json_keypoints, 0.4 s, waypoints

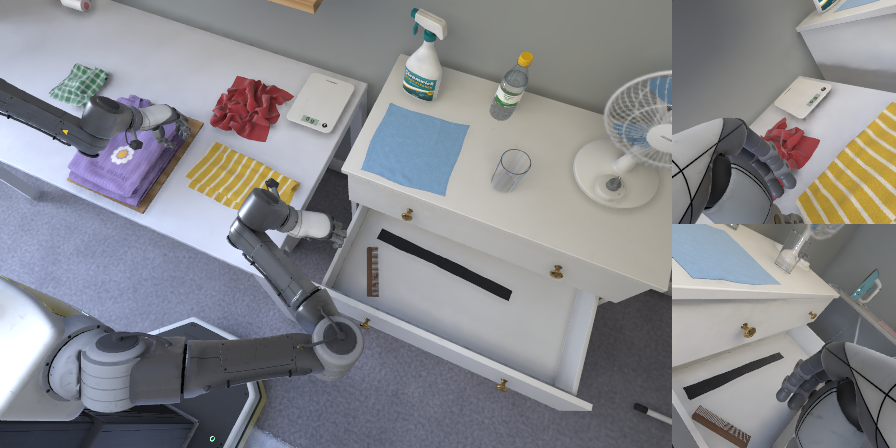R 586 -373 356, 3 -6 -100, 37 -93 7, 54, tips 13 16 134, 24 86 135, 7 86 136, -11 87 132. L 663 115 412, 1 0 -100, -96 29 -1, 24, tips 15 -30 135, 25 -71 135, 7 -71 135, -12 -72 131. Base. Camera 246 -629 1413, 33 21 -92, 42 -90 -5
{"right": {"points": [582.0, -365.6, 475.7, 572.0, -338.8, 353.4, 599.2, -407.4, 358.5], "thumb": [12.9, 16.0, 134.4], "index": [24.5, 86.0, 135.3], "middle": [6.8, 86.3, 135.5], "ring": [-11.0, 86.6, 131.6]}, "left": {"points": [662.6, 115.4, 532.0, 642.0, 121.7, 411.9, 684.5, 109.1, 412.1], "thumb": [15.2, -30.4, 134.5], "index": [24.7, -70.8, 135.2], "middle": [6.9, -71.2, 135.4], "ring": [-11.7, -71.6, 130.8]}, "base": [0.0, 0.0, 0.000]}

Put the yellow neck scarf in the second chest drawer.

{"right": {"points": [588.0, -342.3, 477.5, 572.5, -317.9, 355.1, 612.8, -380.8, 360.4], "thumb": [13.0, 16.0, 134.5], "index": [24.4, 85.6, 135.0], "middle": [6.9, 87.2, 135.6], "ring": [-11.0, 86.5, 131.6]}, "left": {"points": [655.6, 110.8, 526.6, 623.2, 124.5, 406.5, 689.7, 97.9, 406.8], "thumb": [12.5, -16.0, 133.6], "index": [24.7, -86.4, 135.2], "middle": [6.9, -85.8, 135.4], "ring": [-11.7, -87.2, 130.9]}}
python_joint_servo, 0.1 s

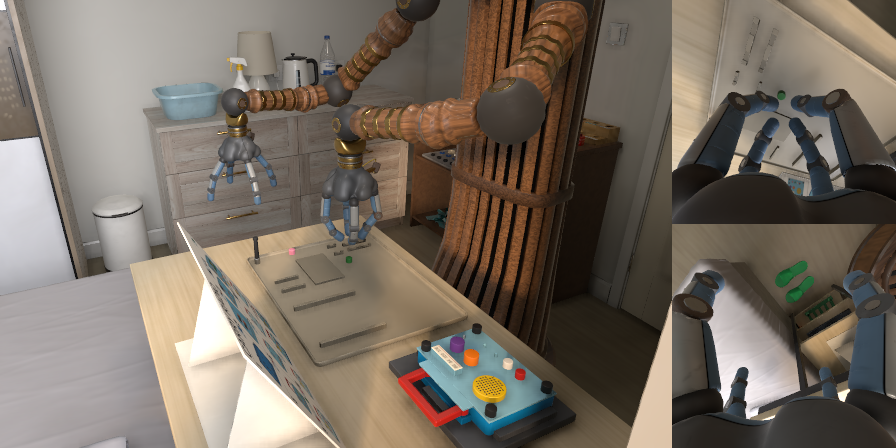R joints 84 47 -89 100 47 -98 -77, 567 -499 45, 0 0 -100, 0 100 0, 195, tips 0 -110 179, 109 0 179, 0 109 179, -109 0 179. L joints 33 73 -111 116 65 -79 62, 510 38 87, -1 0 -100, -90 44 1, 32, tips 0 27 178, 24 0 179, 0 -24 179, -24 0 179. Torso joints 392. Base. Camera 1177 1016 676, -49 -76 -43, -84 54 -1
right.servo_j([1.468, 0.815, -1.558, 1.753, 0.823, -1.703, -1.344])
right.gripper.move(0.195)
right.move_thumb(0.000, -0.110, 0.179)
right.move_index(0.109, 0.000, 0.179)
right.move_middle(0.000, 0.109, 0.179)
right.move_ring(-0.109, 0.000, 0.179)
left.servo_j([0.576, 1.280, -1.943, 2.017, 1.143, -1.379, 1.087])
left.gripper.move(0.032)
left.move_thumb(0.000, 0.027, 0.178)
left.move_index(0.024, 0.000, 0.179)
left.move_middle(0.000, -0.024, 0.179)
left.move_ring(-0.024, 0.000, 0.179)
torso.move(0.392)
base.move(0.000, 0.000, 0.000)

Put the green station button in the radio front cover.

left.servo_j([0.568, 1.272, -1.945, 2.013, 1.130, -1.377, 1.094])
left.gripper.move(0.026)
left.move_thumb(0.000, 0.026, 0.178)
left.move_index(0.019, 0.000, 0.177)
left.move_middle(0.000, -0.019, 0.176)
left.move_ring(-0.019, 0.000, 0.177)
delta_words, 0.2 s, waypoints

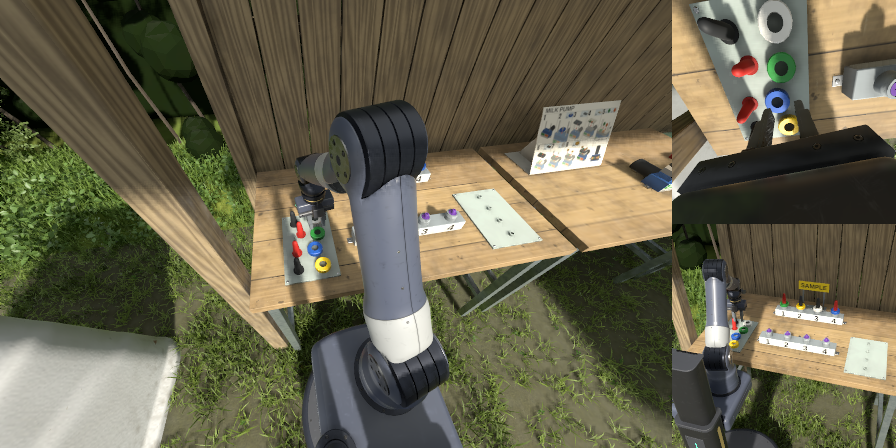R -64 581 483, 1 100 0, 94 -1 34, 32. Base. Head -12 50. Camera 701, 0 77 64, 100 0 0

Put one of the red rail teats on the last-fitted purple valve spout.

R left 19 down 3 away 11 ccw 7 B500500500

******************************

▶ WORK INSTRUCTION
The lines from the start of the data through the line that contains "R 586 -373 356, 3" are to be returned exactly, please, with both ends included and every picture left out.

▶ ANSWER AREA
json_keypoints, 0.4 s, waypoints

R 586 -373 356, 3 -6 -100, 37 -93 7, 54, tips 13 16 134, 24 86 135, 7 86 136, -11 87 132. L 663 115 412, 1 0 -100, -96 29 -1, 24, tips 15 -30 135, 25 -71 135, 7 -71 135, -12 -72 131. Base. Camera 246 -629 1413, 33 21 -92, 42 -90 -5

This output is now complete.